= Max Reger Prize =

East-German cultural prize

The Max Reger Art Prize was an art prize of the Bezirk Suhl in the German Democratic Republic. It was awarded annually on 7 October on the occasion of Tag der Republik to personalities from the fields of science and art in the district of Suhl. The prize was named after the composer and conductor Max Reger, who lived in the former residential town of Meiningen from 1911 to 1915 and conducted the Meiningen Court Orchestra there until 1914. This humanistic tradition of the town of Meiningen expired with the German Reunification Treaty in 1990.
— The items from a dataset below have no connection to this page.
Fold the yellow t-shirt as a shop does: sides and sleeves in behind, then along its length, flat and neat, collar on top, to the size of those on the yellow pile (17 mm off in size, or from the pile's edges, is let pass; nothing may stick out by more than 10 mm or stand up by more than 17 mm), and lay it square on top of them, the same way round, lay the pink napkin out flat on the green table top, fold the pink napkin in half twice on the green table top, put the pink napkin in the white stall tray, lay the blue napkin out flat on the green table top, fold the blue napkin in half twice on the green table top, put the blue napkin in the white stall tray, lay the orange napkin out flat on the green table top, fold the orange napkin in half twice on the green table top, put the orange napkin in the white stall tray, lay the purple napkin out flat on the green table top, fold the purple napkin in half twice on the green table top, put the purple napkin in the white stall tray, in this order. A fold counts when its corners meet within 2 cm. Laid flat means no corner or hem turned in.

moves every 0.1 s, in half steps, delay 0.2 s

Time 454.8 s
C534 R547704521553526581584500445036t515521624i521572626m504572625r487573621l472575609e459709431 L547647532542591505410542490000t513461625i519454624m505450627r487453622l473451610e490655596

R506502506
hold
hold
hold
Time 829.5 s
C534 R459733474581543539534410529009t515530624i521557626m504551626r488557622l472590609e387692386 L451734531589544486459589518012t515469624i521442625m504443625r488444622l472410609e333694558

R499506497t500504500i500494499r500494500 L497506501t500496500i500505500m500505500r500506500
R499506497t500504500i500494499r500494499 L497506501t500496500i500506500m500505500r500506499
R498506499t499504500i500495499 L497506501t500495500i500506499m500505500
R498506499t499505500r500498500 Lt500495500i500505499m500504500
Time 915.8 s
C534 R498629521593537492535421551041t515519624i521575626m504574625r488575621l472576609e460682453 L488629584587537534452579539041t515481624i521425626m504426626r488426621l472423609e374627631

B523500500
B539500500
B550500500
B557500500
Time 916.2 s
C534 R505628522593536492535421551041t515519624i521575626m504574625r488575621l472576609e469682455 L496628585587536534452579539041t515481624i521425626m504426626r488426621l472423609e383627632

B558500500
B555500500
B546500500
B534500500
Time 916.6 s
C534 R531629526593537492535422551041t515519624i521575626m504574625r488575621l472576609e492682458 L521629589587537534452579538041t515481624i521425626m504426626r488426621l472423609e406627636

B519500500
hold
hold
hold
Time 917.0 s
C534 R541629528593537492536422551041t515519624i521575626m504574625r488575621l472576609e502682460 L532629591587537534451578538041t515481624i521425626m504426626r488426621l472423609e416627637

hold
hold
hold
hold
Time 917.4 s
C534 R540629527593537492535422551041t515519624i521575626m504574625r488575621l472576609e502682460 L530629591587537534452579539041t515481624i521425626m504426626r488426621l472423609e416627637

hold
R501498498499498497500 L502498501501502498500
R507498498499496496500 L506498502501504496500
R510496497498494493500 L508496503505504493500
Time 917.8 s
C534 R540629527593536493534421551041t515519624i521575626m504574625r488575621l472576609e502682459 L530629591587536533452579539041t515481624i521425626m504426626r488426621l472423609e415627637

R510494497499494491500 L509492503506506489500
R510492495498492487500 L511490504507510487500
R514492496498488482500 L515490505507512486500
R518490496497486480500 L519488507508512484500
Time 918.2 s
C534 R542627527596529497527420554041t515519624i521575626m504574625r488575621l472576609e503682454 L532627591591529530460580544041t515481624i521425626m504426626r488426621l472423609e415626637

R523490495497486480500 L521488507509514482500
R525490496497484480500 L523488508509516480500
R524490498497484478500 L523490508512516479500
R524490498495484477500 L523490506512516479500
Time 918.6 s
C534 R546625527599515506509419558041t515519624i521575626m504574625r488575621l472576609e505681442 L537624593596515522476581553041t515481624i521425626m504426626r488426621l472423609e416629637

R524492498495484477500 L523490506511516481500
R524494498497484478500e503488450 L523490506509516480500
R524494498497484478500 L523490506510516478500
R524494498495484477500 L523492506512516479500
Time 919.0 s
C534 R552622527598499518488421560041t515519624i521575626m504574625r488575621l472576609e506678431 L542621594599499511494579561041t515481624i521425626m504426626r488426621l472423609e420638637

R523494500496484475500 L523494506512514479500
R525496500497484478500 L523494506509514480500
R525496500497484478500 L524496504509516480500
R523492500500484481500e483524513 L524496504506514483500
The award ceremony used to take place in the Marble Hall of the Elisabethenburg Palace in Meiningen. Among others, the Max Reger Chamber Music Ensemble was engaged for the ceremony. The prize was endowed with 3000 marks of the GDR and consisted of a bronze medal in a leather case as well as a representative leather folder with a certificate. The prize had different classes, including the classes "Literature" and "Theatre".

== Laureates ==
- Konrad Mann (conductor, pianist) 1962
- Walter Werner (writer) 1962.
- Olaf Koch (conductor) (conductor) 1964
- Werner Schwarz (painter, graphic artist) 1965.
- Wolfgang Hocke (conductor) 1967
- Curt Letsche (writer) 1969
- Fritz Kühn (art smith, sculptor) 1970
- Kurt Baumgarten (painter) 1971
- Günther Hofmann (opera singer and director) for theatre 1975
- Chris Hornbogen (man of letters) 1977.
- Meininger Chorgemeinschaft
- Franz Grothe (composer) 1978
- Horst Jäger (author) for Literature 1979
- Joachim Knappe (writer) 1979
- Chamber Orchestra of the Technische Universität Ilmenau 1979
- Landolf Scherzer (writer) 1980
- Suhler Knabenchor 1985
- Peter Ehrlicher (singer) 1988
- Neuhaus am Rennsteig folk ensemble 1989
- Choir Community Krayenberg

The Max Reger Art Prize is not to be confused with the Main-Franconian Art Prize as a Nazi honour, which was also called the Max Reger Prize.